On Wednesday morning, December 13, I woke to the news that former U.S. attorney, Doug Jones beat former Alabama chief justice, Roy Moore in the 2017 Alabama senate race. I also woke to a country in shock. Before I get too deep into this, can we all just take a second and acknowledge how odd it is (or should be) that the nation is shocked that a 9 times accused pedophile and apparent slavery enthusiast who once pulled a gun on stage at a campaign rally lost an election? I mean, I get that Alabama hasn’t voted blue in 3 decades, but we still need to sit and reflect on how low the bar has been set in Trump’s America for what constitutes proper decorum for an elected official. Moving on, though…

The way it breaks down: white voters, who made up 66% of the electorate voted 68% in favor for Moore, while black people, who represented a surprising 29% of the electorate (despite being just 26% of Alabama’s population) voted 96% in favor of Jones.
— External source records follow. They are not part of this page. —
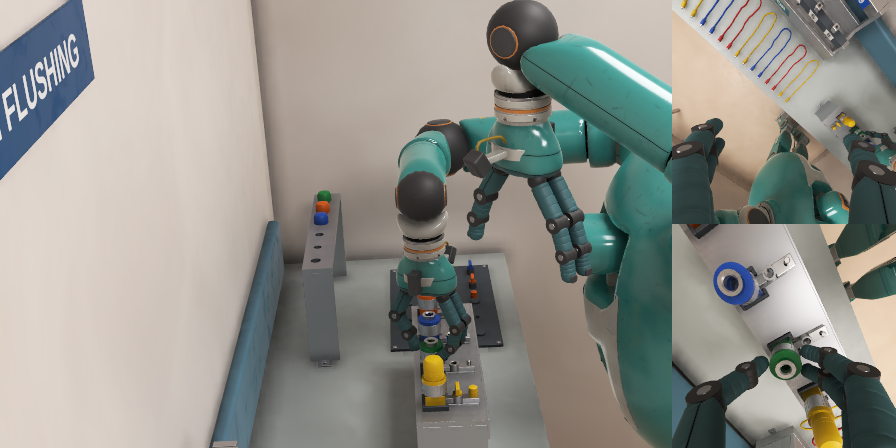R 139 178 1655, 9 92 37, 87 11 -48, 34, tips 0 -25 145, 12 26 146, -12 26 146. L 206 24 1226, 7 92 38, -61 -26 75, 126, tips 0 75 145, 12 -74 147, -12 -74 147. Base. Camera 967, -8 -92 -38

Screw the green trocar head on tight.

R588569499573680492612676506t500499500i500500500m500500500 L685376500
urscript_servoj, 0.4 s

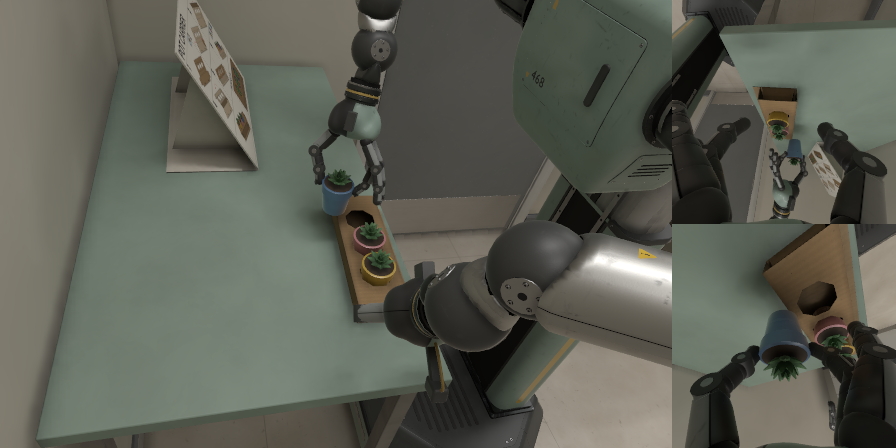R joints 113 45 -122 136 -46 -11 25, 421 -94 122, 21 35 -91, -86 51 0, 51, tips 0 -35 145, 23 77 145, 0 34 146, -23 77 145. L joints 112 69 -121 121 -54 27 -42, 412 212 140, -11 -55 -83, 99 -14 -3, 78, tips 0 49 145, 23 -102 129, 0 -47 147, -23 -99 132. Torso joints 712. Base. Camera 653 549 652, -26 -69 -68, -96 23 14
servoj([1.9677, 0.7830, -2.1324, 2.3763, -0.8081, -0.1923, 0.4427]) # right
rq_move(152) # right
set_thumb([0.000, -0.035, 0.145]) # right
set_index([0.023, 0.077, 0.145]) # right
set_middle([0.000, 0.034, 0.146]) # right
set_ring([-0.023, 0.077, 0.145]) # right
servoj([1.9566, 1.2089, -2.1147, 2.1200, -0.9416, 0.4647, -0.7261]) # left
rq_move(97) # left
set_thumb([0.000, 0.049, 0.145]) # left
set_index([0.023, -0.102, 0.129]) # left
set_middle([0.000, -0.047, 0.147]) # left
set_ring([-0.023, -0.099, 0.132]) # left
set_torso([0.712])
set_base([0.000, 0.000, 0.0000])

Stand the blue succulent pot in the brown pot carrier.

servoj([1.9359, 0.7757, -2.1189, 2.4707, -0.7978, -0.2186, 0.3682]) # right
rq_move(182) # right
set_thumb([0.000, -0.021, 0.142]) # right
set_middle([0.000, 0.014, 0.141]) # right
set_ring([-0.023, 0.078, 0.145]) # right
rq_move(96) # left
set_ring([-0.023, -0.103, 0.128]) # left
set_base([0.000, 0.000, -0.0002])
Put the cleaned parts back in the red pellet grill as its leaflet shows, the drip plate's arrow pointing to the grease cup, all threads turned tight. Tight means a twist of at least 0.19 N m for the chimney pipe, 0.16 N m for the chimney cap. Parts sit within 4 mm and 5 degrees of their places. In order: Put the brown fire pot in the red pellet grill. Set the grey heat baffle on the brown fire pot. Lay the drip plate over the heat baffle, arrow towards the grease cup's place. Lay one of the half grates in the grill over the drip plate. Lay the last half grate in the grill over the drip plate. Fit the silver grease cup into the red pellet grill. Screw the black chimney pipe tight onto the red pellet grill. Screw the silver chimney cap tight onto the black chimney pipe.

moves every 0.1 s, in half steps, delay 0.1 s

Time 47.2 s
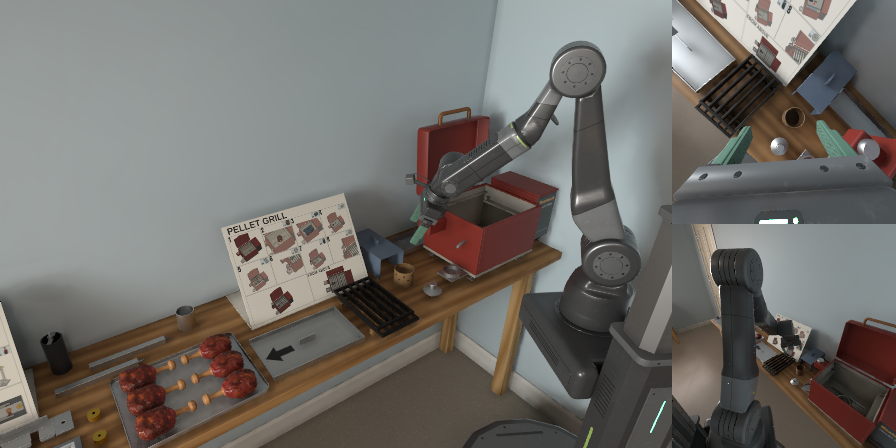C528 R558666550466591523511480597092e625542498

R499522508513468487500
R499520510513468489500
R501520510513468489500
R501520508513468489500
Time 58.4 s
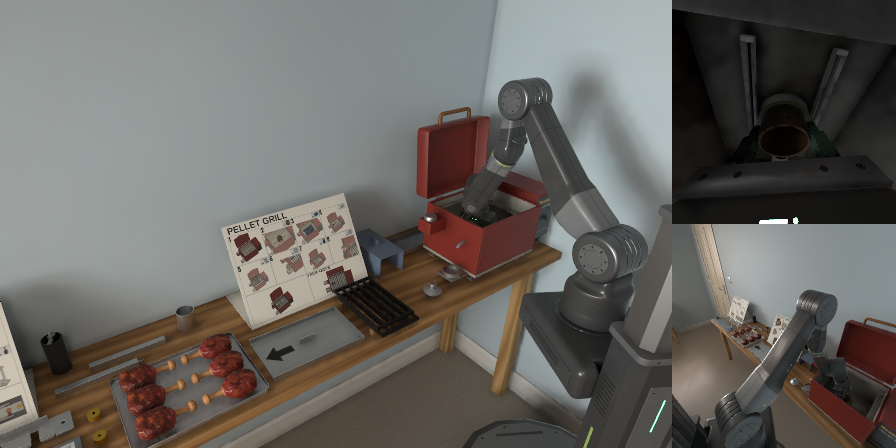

Moore led the race for most of election day and I imagine a lot of moonshine was getting prepped for celebration that night right up until cities like Selma, Mobile and Montgomery started counting ballots and black voters pushed Doug Jones over the edge to become the first democrat senator seated in The Heart of Dixie since 1992.

Most media outlets seem to agree that black voters are largely responsible for the Jones’s victory and liberals and moderates soon took to social media to sing our praises: “Hallelujah, black people have saved us from ourselves, again!”

Black people get a lot of criticism for our (perceived) collective loyalty to a single party. We’ve been described as slaves on the Democratic plantation for settling for the lesser of two evils and I find it interesting that we’re suddenly being praised for voting the same way now that we’re settling for a candidate who isn’t visibly crazy.

Black Alabamans didn’t vote for the guy who only thinks the first 10 amendments of the constitution are useful (The 13th amendment abolished slavery, the 14th amendment guarantees birthright citizenship and equal protection under the law and 15th amendment gave us equal voting rights…. bun nah, scrap’em). They didn’t vote for someone who would turn the clock back a century and a half. (We can at least agree he would send us back before the invention of the automobile. There’s just no other way to explain a sane adult opting to ride to the polls on horseback… I’m sorry.)

They also didn’t vote for the guy who has been accused by over half a dozen women of pursuing and assaulting them as teens when he was in his 30s. (Side note: white women voted 63% for Moore which is only 10% more than they voted for Donald Trump. One can only wonder how much old, gross predator is too much old, gross predator for the white, female voter to tolerate.)

The truth is, contrary to popular opinion, black people do vote in their best interest much (if not most) of the time. Black citizens of Alabama voted for the man who faced down the KKK to prosecute the murders of four slain black girls instead of the rapey racist who pulls guns out on stage to prove himself a 2nd amendment advocate.

When you’re on a sinking ship and you’re in a position to take action that might keep you afloat, you do it rather than drown. The fact that the lazy human paper weights below deck (who remain unconvinced the ship is sinking at all even though they’ve been sneaking jager shots to the captain all night) get to survive along with you doesn’t change the fact that you saved the ship because you happen to be a passenger on it. (I should probably take this time to admit I have no idea what white people drink. I just imagine it’s all jager and moonshine.)

While I do believe our votes typically align with our better interests, there’s no denying that going blue so overwhelmingly and consistently gets the black vote taken for granted. It would be nice if more people who are rushing to social media to praise us for showing good sense in the voting booth would also call for Doug Jones and other politicians like him to thank black voters, not just on Twitter and over a celebratory champagne toast, but through policy and legislation. Jones needs to be persistently pressured to work for black Alabamans, not just for their vote. So far, the vast majority of who I see on the web making it a point to mention this are black people.

Too often, we vote our conscience and the population benefits, but when it’s time to talk about solutions for racial injustice, we’re still the only ones in the room. This is what we need to see change and if moderate and liberal America really wants to show appreciation for the black vote, they need to advocate and actively participate in that change.